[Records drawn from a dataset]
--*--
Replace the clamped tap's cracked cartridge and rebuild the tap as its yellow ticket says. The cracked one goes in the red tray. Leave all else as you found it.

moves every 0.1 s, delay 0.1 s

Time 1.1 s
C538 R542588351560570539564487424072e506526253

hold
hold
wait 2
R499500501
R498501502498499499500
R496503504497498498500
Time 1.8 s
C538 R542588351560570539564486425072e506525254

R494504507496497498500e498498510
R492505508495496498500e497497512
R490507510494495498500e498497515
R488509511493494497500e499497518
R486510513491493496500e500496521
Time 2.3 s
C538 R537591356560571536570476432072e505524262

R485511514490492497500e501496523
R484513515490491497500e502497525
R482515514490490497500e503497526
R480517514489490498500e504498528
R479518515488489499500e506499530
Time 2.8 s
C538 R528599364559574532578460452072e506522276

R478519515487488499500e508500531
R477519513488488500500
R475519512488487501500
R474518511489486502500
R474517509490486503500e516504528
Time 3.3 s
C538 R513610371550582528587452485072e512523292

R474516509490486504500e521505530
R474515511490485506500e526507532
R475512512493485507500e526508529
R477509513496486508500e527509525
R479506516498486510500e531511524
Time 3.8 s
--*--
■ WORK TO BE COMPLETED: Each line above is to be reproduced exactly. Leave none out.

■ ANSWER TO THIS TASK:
Replace the clamped tap's cracked cartridge and rebuild the tap as its yellow ticket says. The cracked one goes in the red tray. Leave all else as you found it.

moves every 0.1 s, delay 0.1 s

Time 1.1 s
C538 R542588351560570539564487424072e506526253

hold
hold
wait 2
R499500501
R498501502498499499500
R496503504497498498500
Time 1.8 s
C538 R542588351560570539564486425072e506525254

R494504507496497498500e498498510
R492505508495496498500e497497512
R490507510494495498500e498497515
R488509511493494497500e499497518
R486510513491493496500e500496521
Time 2.3 s
C538 R537591356560571536570476432072e505524262

R485511514490492497500e501496523
R484513515490491497500e502497525
R482515514490490497500e503497526
R480517514489490498500e504498528
R479518515488489499500e506499530
Time 2.8 s
C538 R528599364559574532578460452072e506522276

R478519515487488499500e508500531
R477519513488488500500
R475519512488487501500
R474518511489486502500
R474517509490486503500e516504528
Time 3.3 s
C538 R513610371550582528587452485072e512523292

R474516509490486504500e521505530
R474515511490485506500e526507532
R475512512493485507500e526508529
R477509513496486508500e527509525
R479506516498486510500e531511524
Time 3.8 s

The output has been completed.